Department of Mathematics, Parahyangan Catholic University, Bandung, Indonesia.
Biomedical Data Sciences, section Medical Statistics, Leiden University Medical Centre, Leiden, The Netherlands.
Stat Med. 2019 May 30;38(12):2248-2268. doi: 10.1002/sim.8101. Epub 2019 Feb 13.
Clustered overdispersed multivariate count data are challenging to model due to the presence of correlation within and between samples. Typically, the first source of correlation needs to be addressed but its quantification is of less interest. Here, we focus on the correlation between time points. In addition, the effects of covariates on the multivariate counts distribution need to be assessed. To fulfill these requirements, a regression model based on the Dirichlet-multinomial distribution for association between covariates and the categorical counts is extended by using random effects to deal with the additional clustering. This model is the Dirichlet-multinomial mixed regression model. Alternatively, a negative binomial regression mixed model can be deployed where the corresponding likelihood is conditioned on the total count. It appears that these two approaches are equivalent when the total count is fixed and independent of the random effects. We consider both subject-specific and categorical-specific random effects. However, the latter has a larger computational burden when the number of categories increases. Our work is motivated by microbiome data sets obtained by sequencing of the amplicon of the bacterial 16S rRNA gene. These data have a compositional structure and are typically overdispersed. The microbiome data set is from an epidemiological study carried out in a helminth-endemic area in Indonesia. The conclusions are as follows: time has no statistically significant effect on microbiome composition, the correlation between subjects is statistically significant, and treatment has a significant effect on the microbiome composition only in infected subjects who remained infected.

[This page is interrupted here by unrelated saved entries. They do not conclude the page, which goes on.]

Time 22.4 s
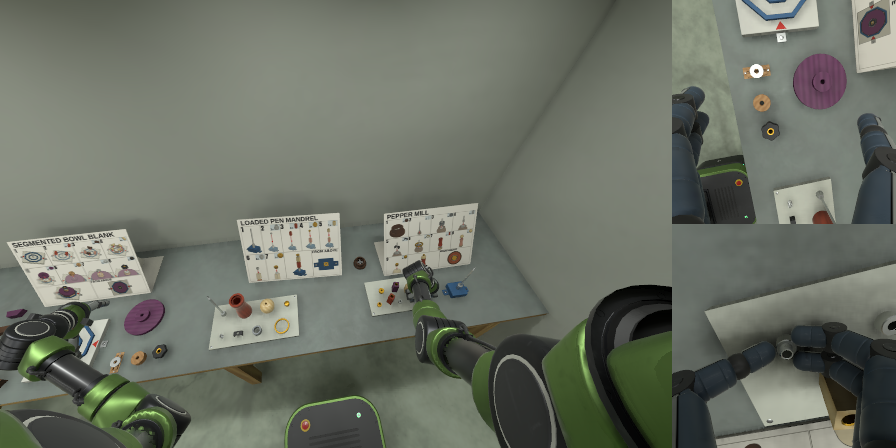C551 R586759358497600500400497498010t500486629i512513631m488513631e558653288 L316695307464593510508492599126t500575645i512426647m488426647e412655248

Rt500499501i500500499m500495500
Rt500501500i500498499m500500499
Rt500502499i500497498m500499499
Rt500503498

由于样本内和样本间存在相关性,聚集过度离散的多元计数数据建模具有挑战性。通常,需要解决第一个来源的相关性,但对其量化的兴趣较小。在这里,我们关注时间点之间的相关性。此外,需要评估协变量对多元计数分布的影响。为了满足这些要求,我们扩展了基于协变量与分类计数之间关联的狄利克雷-多项分布的回归模型,通过使用随机效应来处理额外的聚类。该模型是狄利克雷-多项混合回归模型。或者,可以部署负二项式回归混合模型,其中相应的似然条件是总计数。当总计数固定且独立于随机效应时,这两种方法似乎是等效的。我们考虑了个体特异性和类别特异性随机效应。然而,当类别数量增加时,后者的计算负担更大。我们的工作是由通过扩增子测序获得的细菌 16S rRNA 基因的微生物组数据集驱动的。这些数据具有组成结构,通常是过度离散的。微生物组数据集来自印度尼西亚一个蠕虫流行地区进行的一项流行病学研究。结论如下:时间对微生物组组成没有统计学上的显著影响,主体之间的相关性具有统计学意义,并且治疗仅在持续感染的感染主体中对微生物组组成有显著影响。